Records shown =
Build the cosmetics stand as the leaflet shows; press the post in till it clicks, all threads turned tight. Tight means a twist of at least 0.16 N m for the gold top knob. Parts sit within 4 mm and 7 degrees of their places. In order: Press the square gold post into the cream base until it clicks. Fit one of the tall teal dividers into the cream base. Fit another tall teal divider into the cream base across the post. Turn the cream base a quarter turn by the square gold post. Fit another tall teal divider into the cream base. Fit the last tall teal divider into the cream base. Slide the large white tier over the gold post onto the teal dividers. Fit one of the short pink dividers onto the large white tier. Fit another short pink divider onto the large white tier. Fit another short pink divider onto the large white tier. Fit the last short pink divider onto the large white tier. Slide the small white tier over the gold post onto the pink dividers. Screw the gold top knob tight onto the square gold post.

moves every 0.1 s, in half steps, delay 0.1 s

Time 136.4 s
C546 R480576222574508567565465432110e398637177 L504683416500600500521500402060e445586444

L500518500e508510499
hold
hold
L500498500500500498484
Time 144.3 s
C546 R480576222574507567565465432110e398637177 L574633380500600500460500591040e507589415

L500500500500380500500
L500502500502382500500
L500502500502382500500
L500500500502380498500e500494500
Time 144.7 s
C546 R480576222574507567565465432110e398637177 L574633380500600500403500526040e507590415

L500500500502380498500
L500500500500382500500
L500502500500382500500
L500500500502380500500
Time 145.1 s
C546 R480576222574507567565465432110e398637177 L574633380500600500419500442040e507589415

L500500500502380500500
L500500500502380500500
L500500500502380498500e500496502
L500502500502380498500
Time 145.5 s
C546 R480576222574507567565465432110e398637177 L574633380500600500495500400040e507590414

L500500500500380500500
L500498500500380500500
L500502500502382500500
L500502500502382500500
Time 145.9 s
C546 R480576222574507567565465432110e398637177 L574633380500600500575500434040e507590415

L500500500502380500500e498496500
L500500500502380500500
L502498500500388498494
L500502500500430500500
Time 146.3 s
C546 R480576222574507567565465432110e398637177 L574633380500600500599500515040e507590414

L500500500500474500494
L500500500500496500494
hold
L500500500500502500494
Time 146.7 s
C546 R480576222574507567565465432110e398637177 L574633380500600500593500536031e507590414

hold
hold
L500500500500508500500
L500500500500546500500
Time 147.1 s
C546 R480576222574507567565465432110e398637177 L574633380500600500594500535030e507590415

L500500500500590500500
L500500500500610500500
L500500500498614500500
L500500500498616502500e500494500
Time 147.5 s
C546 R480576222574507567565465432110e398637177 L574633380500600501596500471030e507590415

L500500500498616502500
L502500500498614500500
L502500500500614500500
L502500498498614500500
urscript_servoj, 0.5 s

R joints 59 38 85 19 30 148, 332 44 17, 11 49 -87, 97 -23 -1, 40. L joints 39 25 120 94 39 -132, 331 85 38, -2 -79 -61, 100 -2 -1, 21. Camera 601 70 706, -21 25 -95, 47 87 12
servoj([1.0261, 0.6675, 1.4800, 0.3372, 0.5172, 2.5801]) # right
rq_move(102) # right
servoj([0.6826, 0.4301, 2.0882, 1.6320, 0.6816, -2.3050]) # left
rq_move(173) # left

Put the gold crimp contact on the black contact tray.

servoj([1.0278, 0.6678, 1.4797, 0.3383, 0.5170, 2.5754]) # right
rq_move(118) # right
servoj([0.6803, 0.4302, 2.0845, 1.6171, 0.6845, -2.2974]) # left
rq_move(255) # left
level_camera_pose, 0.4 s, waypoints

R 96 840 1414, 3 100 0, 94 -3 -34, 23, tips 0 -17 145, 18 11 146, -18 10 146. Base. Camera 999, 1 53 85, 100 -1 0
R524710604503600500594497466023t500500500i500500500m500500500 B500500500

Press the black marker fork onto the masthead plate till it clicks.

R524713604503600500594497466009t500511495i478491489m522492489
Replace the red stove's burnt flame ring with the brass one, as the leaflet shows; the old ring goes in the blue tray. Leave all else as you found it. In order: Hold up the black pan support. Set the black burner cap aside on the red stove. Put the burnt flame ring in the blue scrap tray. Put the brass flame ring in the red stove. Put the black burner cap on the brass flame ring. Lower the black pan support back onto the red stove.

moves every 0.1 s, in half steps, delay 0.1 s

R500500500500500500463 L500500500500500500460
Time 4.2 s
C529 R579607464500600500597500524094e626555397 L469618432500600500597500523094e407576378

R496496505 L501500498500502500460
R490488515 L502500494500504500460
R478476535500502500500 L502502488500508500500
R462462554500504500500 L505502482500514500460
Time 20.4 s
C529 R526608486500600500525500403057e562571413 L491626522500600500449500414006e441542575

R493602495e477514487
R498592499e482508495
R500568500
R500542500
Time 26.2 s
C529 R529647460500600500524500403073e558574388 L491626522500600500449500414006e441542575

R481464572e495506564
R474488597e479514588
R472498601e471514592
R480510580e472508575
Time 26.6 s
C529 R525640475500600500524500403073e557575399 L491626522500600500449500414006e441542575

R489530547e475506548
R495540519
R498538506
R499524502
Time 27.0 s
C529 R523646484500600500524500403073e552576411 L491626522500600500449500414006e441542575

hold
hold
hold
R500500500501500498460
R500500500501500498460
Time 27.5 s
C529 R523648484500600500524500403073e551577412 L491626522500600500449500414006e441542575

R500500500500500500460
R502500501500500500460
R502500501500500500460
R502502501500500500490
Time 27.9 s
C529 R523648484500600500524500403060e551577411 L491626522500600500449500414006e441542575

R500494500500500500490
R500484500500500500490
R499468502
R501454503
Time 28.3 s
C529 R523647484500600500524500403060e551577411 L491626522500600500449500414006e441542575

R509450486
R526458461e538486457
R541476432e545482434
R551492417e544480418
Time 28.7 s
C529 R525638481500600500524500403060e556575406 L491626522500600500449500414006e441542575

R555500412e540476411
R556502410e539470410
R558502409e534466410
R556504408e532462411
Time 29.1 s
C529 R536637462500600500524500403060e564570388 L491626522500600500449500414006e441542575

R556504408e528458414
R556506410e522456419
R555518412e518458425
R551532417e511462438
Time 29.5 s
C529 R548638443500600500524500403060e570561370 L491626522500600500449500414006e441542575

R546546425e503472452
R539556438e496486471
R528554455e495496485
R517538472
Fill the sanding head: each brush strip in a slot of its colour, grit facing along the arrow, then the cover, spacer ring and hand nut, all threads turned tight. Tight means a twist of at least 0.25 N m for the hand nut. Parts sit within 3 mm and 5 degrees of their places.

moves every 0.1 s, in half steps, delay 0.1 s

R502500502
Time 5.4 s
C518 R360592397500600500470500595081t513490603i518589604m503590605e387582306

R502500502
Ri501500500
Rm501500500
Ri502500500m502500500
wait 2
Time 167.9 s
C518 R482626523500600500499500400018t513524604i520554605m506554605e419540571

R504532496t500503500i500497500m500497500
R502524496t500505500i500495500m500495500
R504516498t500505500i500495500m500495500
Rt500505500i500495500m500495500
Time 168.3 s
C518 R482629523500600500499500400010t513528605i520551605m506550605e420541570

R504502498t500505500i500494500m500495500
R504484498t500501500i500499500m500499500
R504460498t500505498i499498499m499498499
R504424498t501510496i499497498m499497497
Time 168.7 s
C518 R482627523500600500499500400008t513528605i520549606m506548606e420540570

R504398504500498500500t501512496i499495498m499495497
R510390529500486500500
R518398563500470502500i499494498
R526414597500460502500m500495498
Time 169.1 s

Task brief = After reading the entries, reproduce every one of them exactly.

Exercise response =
Build the cosmetics stand as the leaflet shows; press the post in till it clicks, all threads turned tight. Tight means a twist of at least 0.16 N m for the gold top knob. Parts sit within 4 mm and 7 degrees of their places. In order: Press the square gold post into the cream base until it clicks. Fit one of the tall teal dividers into the cream base. Fit another tall teal divider into the cream base across the post. Turn the cream base a quarter turn by the square gold post. Fit another tall teal divider into the cream base. Fit the last tall teal divider into the cream base. Slide the large white tier over the gold post onto the teal dividers. Fit one of the short pink dividers onto the large white tier. Fit another short pink divider onto the large white tier. Fit another short pink divider onto the large white tier. Fit the last short pink divider onto the large white tier. Slide the small white tier over the gold post onto the pink dividers. Screw the gold top knob tight onto the square gold post.

moves every 0.1 s, in half steps, delay 0.1 s

Time 136.4 s
C546 R480576222574508567565465432110e398637177 L504683416500600500521500402060e445586444

L500518500e508510499
hold
hold
L500498500500500498484
Time 144.3 s
C546 R480576222574507567565465432110e398637177 L574633380500600500460500591040e507589415

L500500500500380500500
L500502500502382500500
L500502500502382500500
L500500500502380498500e500494500
Time 144.7 s
C546 R480576222574507567565465432110e398637177 L574633380500600500403500526040e507590415

L500500500502380498500
L500500500500382500500
L500502500500382500500
L500500500502380500500
Time 145.1 s
C546 R480576222574507567565465432110e398637177 L574633380500600500419500442040e507589415

L500500500502380500500
L500500500502380500500
L500500500502380498500e500496502
L500502500502380498500
Time 145.5 s
C546 R480576222574507567565465432110e398637177 L574633380500600500495500400040e507590414

L500500500500380500500
L500498500500380500500
L500502500502382500500
L500502500502382500500
Time 145.9 s
C546 R480576222574507567565465432110e398637177 L574633380500600500575500434040e507590415

L500500500502380500500e498496500
L500500500502380500500
L502498500500388498494
L500502500500430500500
Time 146.3 s
C546 R480576222574507567565465432110e398637177 L574633380500600500599500515040e507590414

L500500500500474500494
L500500500500496500494
hold
L500500500500502500494
Time 146.7 s
C546 R480576222574507567565465432110e398637177 L574633380500600500593500536031e507590414

hold
hold
L500500500500508500500
L500500500500546500500
Time 147.1 s
C546 R480576222574507567565465432110e398637177 L574633380500600500594500535030e507590415

L500500500500590500500
L500500500500610500500
L500500500498614500500
L500500500498616502500e500494500
Time 147.5 s
C546 R480576222574507567565465432110e398637177 L574633380500600501596500471030e507590415

L500500500498616502500
L502500500498614500500
L502500500500614500500
L502500498498614500500
urscript_servoj, 0.5 s

R joints 59 38 85 19 30 148, 332 44 17, 11 49 -87, 97 -23 -1, 40. L joints 39 25 120 94 39 -132, 331 85 38, -2 -79 -61, 100 -2 -1, 21. Camera 601 70 706, -21 25 -95, 47 87 12
servoj([1.0261, 0.6675, 1.4800, 0.3372, 0.5172, 2.5801]) # right
rq_move(102) # right
servoj([0.6826, 0.4301, 2.0882, 1.6320, 0.6816, -2.3050]) # left
rq_move(173) # left

Put the gold crimp contact on the black contact tray.

servoj([1.0278, 0.6678, 1.4797, 0.3383, 0.5170, 2.5754]) # right
rq_move(118) # right
servoj([0.6803, 0.4302, 2.0845, 1.6171, 0.6845, -2.2974]) # left
rq_move(255) # left
level_camera_pose, 0.4 s, waypoints

R 96 840 1414, 3 100 0, 94 -3 -34, 23, tips 0 -17 145, 18 11 146, -18 10 146. Base. Camera 999, 1 53 85, 100 -1 0
R524710604503600500594497466023t500500500i500500500m500500500 B500500500

Press the black marker fork onto the masthead plate till it clicks.

R524713604503600500594497466009t500511495i478491489m522492489
Replace the red stove's burnt flame ring with the brass one, as the leaflet shows; the old ring goes in the blue tray. Leave all else as you found it. In order: Hold up the black pan support. Set the black burner cap aside on the red stove. Put the burnt flame ring in the blue scrap tray. Put the brass flame ring in the red stove. Put the black burner cap on the brass flame ring. Lower the black pan support back onto the red stove.

moves every 0.1 s, in half steps, delay 0.1 s

R500500500500500500463 L500500500500500500460
Time 4.2 s
C529 R579607464500600500597500524094e626555397 L469618432500600500597500523094e407576378

R496496505 L501500498500502500460
R490488515 L502500494500504500460
R478476535500502500500 L502502488500508500500
R462462554500504500500 L505502482500514500460
Time 20.4 s
C529 R526608486500600500525500403057e562571413 L491626522500600500449500414006e441542575

R493602495e477514487
R498592499e482508495
R500568500
R500542500
Time 26.2 s
C529 R529647460500600500524500403073e558574388 L491626522500600500449500414006e441542575

R481464572e495506564
R474488597e479514588
R472498601e471514592
R480510580e472508575
Time 26.6 s
C529 R525640475500600500524500403073e557575399 L491626522500600500449500414006e441542575

R489530547e475506548
R495540519
R498538506
R499524502
Time 27.0 s
C529 R523646484500600500524500403073e552576411 L491626522500600500449500414006e441542575

hold
hold
hold
R500500500501500498460
R500500500501500498460
Time 27.5 s
C529 R523648484500600500524500403073e551577412 L491626522500600500449500414006e441542575

R500500500500500500460
R502500501500500500460
R502500501500500500460
R502502501500500500490
Time 27.9 s
C529 R523648484500600500524500403060e551577411 L491626522500600500449500414006e441542575

R500494500500500500490
R500484500500500500490
R499468502
R501454503
Time 28.3 s
C529 R523647484500600500524500403060e551577411 L491626522500600500449500414006e441542575

R509450486
R526458461e538486457
R541476432e545482434
R551492417e544480418
Time 28.7 s
C529 R525638481500600500524500403060e556575406 L491626522500600500449500414006e441542575

R555500412e540476411
R556502410e539470410
R558502409e534466410
R556504408e532462411
Time 29.1 s
C529 R536637462500600500524500403060e564570388 L491626522500600500449500414006e441542575

R556504408e528458414
R556506410e522456419
R555518412e518458425
R551532417e511462438
Time 29.5 s
C529 R548638443500600500524500403060e570561370 L491626522500600500449500414006e441542575

R546546425e503472452
R539556438e496486471
R528554455e495496485
R517538472
Fill the sanding head: each brush strip in a slot of its colour, grit facing along the arrow, then the cover, spacer ring and hand nut, all threads turned tight. Tight means a twist of at least 0.25 N m for the hand nut. Parts sit within 3 mm and 5 degrees of their places.

moves every 0.1 s, in half steps, delay 0.1 s

R502500502
Time 5.4 s
C518 R360592397500600500470500595081t513490603i518589604m503590605e387582306

R502500502
Ri501500500
Rm501500500
Ri502500500m502500500
wait 2
Time 167.9 s
C518 R482626523500600500499500400018t513524604i520554605m506554605e419540571

R504532496t500503500i500497500m500497500
R502524496t500505500i500495500m500495500
R504516498t500505500i500495500m500495500
Rt500505500i500495500m500495500
Time 168.3 s
C518 R482629523500600500499500400010t513528605i520551605m506550605e420541570

R504502498t500505500i500494500m500495500
R504484498t500501500i500499500m500499500
R504460498t500505498i499498499m499498499
R504424498t501510496i499497498m499497497
Time 168.7 s
C518 R482627523500600500499500400008t513528605i520549606m506548606e420540570

R504398504500498500500t501512496i499495498m499495497
R510390529500486500500
R518398563500470502500i499494498
R526414597500460502500m500495498
Time 169.1 s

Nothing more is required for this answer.